The assumptions would cover costs based on local conditions, registration and administrative matters, staffing issues and quality and management measures as well as surpluses or profits and agreements about how they are used. This leaves significant control with commissioners to detail quality as well as cost, and ties providers to the result. If the most preferred provider and the commissioner cannot agree, the process continues with the next most preferred provider.

This fourth stage gives both transparency and a statement of expectation. If assumptions are agreed the price drops out at the bottom of the spreadsheet and no-one can disagree as to how it was arrived at. This is a powerful weapon for government-funded organisations needing to show the costs of care and a good comparator of commissioning across the country for the Audit Commission.

The fifth stage sees the final contractual negotiation and the signing of the contract, and includes the implementation plan.

The sixth involves the implementation and monitoring of the contract, including an annual examination of the accounts and original assumptions. If a provider has been paid to train 30 staff to NVQ Level 2 and failed to do this they would have to account for this failure and may face penalties. Equally, if local labour conditions altered significantly and the provider was justified in seeking an increase to meet higher staff costs this would be addressed, although the case would have to be made.
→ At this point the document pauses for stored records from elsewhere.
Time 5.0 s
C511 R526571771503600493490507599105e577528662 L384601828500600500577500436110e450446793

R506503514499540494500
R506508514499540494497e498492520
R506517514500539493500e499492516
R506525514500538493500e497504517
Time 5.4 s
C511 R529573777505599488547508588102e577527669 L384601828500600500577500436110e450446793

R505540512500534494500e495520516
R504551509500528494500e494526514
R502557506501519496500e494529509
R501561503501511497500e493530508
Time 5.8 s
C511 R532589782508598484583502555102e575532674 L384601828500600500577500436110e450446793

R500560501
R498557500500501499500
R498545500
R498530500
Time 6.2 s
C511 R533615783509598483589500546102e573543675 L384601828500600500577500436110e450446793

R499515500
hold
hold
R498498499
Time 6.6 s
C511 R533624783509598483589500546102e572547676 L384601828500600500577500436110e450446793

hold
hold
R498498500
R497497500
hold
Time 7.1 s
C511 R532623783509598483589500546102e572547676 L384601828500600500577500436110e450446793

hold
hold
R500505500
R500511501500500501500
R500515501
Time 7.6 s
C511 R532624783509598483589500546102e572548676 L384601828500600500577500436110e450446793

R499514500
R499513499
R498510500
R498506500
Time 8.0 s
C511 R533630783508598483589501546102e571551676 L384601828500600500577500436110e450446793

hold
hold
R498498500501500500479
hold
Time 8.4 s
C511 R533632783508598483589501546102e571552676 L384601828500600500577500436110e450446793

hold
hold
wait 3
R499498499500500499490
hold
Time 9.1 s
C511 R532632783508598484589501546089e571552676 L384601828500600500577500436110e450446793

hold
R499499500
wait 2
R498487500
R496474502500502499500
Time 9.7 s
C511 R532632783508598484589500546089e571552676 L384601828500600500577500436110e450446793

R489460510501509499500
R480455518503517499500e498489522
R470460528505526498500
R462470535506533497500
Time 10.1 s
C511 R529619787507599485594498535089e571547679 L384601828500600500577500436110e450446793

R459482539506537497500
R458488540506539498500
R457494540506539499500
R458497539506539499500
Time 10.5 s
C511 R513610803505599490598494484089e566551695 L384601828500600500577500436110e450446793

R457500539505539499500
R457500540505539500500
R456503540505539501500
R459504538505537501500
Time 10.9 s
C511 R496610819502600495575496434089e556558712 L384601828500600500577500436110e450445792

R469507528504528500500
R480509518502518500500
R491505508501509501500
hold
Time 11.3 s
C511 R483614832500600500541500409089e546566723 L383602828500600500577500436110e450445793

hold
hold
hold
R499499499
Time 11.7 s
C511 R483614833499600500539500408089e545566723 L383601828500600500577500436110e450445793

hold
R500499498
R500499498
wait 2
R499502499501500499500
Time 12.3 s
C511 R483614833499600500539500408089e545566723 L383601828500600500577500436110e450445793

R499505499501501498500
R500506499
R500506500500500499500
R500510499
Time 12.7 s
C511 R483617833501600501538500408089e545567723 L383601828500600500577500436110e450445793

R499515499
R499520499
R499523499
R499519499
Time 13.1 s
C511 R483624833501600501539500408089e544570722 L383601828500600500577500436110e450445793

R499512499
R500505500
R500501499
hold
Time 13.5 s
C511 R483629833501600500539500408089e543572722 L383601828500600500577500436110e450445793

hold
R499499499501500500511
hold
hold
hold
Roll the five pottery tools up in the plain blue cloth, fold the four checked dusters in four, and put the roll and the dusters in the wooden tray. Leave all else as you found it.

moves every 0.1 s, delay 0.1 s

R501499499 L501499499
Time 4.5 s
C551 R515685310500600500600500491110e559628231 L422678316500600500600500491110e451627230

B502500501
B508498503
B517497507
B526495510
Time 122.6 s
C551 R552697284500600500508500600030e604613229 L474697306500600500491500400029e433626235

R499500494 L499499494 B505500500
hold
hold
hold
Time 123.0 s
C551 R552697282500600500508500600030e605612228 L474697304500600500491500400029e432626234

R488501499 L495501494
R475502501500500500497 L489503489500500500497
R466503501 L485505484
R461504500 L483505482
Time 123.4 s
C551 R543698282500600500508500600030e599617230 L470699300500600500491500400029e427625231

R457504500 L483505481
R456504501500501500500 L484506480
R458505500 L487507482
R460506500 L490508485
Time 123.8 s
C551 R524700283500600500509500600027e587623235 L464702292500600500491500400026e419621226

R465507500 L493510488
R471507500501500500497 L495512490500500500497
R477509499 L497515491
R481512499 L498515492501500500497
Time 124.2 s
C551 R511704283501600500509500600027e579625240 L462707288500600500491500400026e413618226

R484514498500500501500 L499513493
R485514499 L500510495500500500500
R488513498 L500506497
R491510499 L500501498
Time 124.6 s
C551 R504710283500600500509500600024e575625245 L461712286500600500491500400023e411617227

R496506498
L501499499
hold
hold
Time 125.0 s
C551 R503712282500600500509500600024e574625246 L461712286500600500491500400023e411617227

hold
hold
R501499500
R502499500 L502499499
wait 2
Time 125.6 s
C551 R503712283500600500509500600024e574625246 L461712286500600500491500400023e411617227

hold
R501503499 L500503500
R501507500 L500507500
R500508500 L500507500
This process to deliver Best Value also leads to a better assessment of the "soft" parts of a care product. Although the focus is not initially on finance it becomes so once quality is assured and assumptions agreed. Open-book accounting will lead to a more open and honest approach to funding issues with true partnership and ownership. The results, geared to quality and flexibility, would be contractual agreements that give full control to the commissioner while reassuring providers of a fair, shared vision for service delivery.

Nigel Walker is director of home care at Housing 21.